I’m petrified! The panic around any question on what’s next, or where you going? what you doing? it all sends cold sweats to my heart...or more so my mind!
Here i am, bags packed after an amazing Mexican adventure on a yacht,
I’m back to being “homeless", jobless, sadly single, just a free girl carrying her backpack from one “home” to the next…
This is the freedom journey, the one you read about, hear about, watched movies about, and dreamt about. Here it is!! You're in it!
~ i can literally do whatever i want, go wherever i want, meet whom ever i want, explore all day, live out any dream i wish, and yet, I’m so terrified i feel i can’t move.
Damnit, What’s so scary lu? is it the freedom of choice or the endless opportunities to literally take your life in any direction you wish?
Come on!! It’s taken hours , weeks, months, years, oh boy, it's taken some serious time for all this unconditioning, all that emptying to reach this blank space, this nothingness, this feeling of endless possibility, and yet, i feel i want to scurry back to structure, rush back to comfort and the security of plans! ~huh!!!???
wtf, all the hours of reading books like “the unthered soul “, "freedom by osho” ,"becoming fearless”, "the alchemist”, "women who run with the wolves” and the dozen others, all the hours working on myself , learning to detach, to find ease and comfort in being alone, to be ok with less, live simply, think less and do more, all this work of stripping down to just being me,
it's done, here i stand,
i'm in this empty space, standing and wondering, i'm tripping on the now what question?

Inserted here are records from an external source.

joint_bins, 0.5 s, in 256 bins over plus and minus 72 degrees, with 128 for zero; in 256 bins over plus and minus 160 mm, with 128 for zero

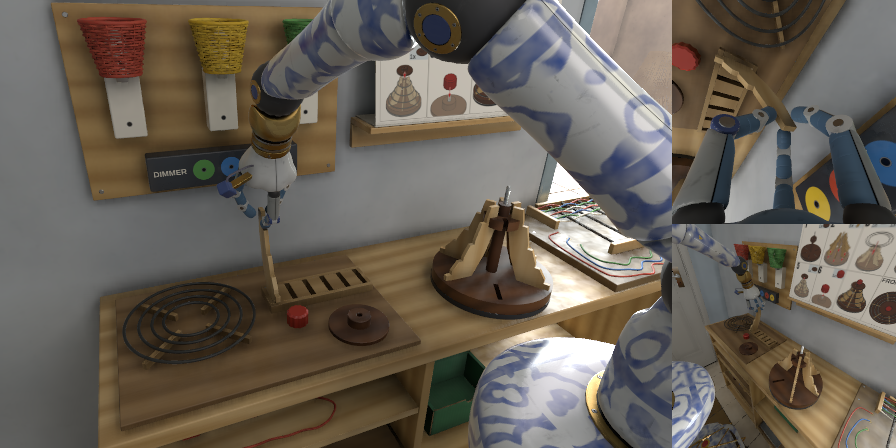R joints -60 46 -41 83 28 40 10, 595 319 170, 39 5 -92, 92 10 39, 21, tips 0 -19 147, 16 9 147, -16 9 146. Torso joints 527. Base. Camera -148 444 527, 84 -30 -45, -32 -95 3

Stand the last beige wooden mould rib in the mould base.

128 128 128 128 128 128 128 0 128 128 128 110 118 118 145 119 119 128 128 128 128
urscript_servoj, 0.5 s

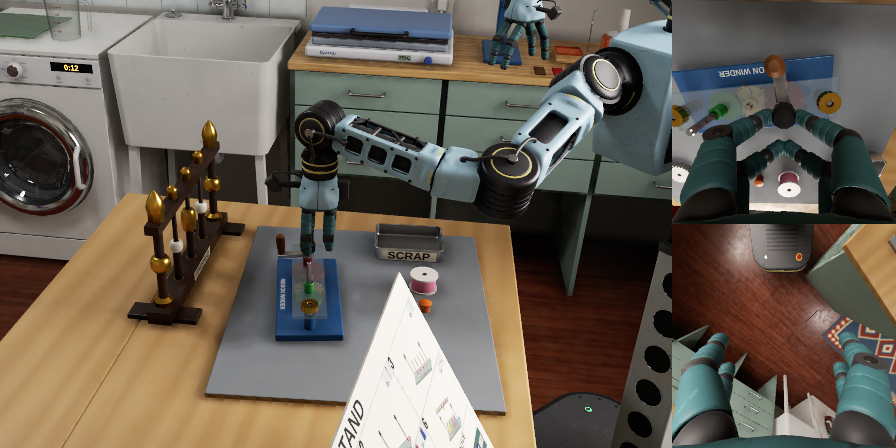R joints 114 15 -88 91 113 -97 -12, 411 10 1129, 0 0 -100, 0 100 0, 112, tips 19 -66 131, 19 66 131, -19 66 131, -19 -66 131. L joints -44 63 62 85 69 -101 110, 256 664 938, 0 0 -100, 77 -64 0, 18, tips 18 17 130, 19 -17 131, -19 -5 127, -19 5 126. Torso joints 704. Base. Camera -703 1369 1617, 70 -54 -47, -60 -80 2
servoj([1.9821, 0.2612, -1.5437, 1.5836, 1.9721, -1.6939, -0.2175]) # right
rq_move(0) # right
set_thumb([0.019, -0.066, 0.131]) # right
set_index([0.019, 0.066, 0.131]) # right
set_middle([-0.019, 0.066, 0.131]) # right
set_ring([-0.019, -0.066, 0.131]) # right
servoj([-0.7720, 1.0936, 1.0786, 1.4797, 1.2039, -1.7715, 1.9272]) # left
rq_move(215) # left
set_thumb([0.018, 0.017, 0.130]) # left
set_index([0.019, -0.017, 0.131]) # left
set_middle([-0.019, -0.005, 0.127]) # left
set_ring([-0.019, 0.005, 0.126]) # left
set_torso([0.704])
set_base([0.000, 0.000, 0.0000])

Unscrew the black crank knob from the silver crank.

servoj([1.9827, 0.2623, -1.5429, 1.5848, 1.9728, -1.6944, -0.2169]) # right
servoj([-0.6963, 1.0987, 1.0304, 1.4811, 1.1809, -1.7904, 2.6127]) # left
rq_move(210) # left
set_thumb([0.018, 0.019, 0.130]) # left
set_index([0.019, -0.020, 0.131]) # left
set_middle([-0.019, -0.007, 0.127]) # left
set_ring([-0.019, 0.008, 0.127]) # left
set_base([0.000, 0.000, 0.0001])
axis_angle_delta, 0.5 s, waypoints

I’m here.. is this it? is this the space, the bliss of freedom?
let me check the list again..
I have no address- tick
I have a few simple possessions- tick
no partner, dog or cat- tick
many aspirations and endless dreams,- tick
a passport- tick
the health and ability to move my body- tick
uhm..so i have the list and the ticks to match, and it's what I’ve been waiting for, the freedom to do whatever i want, so why do i feel so damn terrified?
WELL, i tell you what, it's an interesting space to be in,
and i’m not quite sure of the answer yet, but, what I’m slowly figuring out,
is that i can’t figure it out,
and it's not meant to be figured out,
so ill stop trying to figure it out.
it doesn’t want to be figured out.
Freedom is a choice,
It’s a space and a discipline to hold once you within that space.
Once you feel you’ve attained it, it's a discipline to stay there, a space not to know more , or want to know more, or need to know more,
A space where you don’t have the answers for tomorrow, and a space not to worry about the fact that you don’t have the answers.
It's not meant to be a worry space, but rather a space to imagine and manifest all your desires, manifest your truth day by day, a space for gratefulness. A space to appreciate what each new day brings, a space for surprise, a space for new adventure, a space for challenge , a space for growth. It's a space to explore possibility and possibility is not to be feared, its just a space, it's a really safe space when you start making possibility your home.
A home where space is cosy, where space is warm and light and happy.
If you healthy and happy and free today. Doing, living and loving where you are and who you are with, then that freedom, that space for today is the bliss, and that bliss is all yours today, and today is all that matters!
For now, choose to live out this freedom, fearlessly, allowing the bliss of all possibility!